Running back Lorenzo Taliaferro (foot) was active after being listed as questionable on the final injury report of the week.

Cornerback Rashaan Melvin will make his 2015 season debut after dealing with a hamstring injury dating back to the preseason. Given how well he performed in training camp and how much No. 3 cornerback Kyle Arrington struggled in Oakland, Melvin would be a good bet to see playing time in the nickel defense against the Bengals.

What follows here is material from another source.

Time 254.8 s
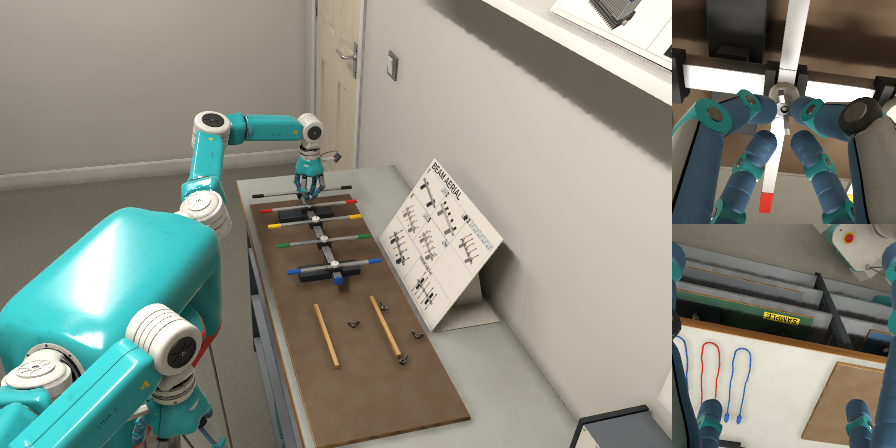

Acquired from the Miami Dolphins in exchange for a 2016 seventh-round pick earlier this week, cornerback Will Davis was inactive as he continues to learn the Baltimore defensive system. With Melvin returning to action, the Ravens had less of a need to activate Davis. Rookie Tray Walker was also inactive for Baltimore.

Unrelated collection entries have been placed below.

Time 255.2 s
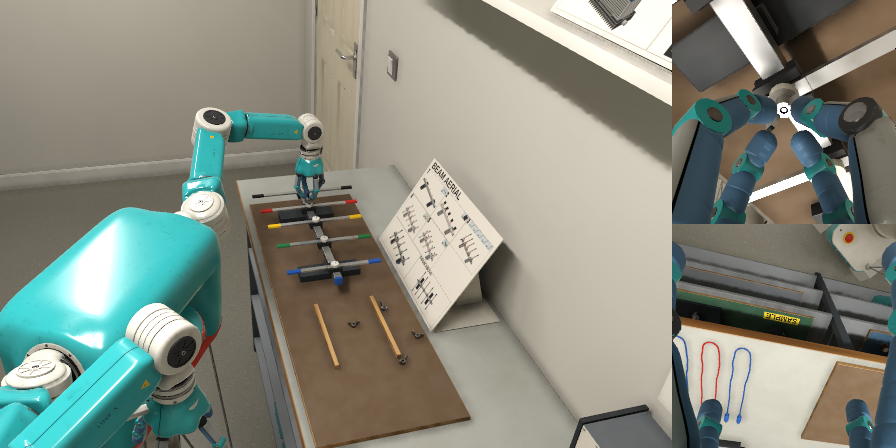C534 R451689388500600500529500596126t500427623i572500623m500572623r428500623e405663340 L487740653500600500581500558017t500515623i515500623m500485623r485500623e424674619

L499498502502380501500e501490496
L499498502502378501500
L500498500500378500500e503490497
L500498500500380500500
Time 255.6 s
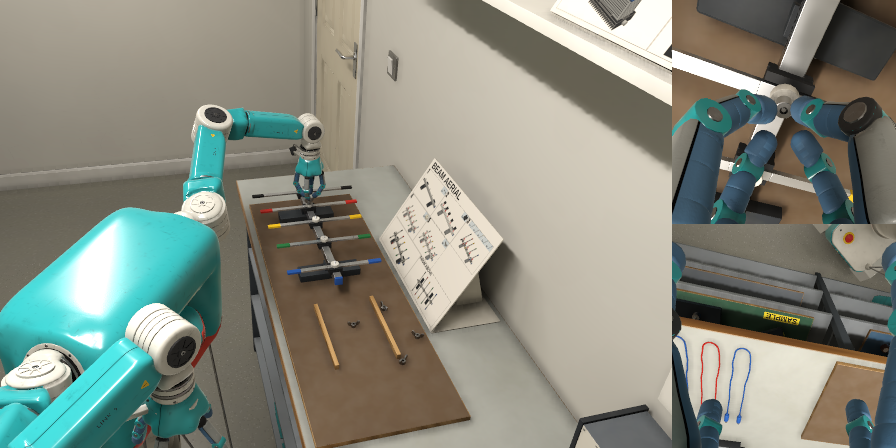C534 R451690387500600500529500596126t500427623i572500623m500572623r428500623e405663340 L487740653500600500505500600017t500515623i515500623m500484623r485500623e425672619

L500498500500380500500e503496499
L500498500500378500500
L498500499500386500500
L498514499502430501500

These teams are meeting for the 39th time with the Ravens holding a slight 20-18 advantage and 13-6 mark in Baltimore. However, the Bengals have won three straight and four of the last five in the series after completing a season sweep in 2014.

The forecast called for cloudy skies with temperatures in the low 70s, a 15 percent chance of rain, and winds up to 11 miles per hour.

Referee Walt Anderson and his crew will officiate Sunday’s game.

The Ravens are wearing purple jerseys with white pants while Cincinnati dons its white tops with black pants.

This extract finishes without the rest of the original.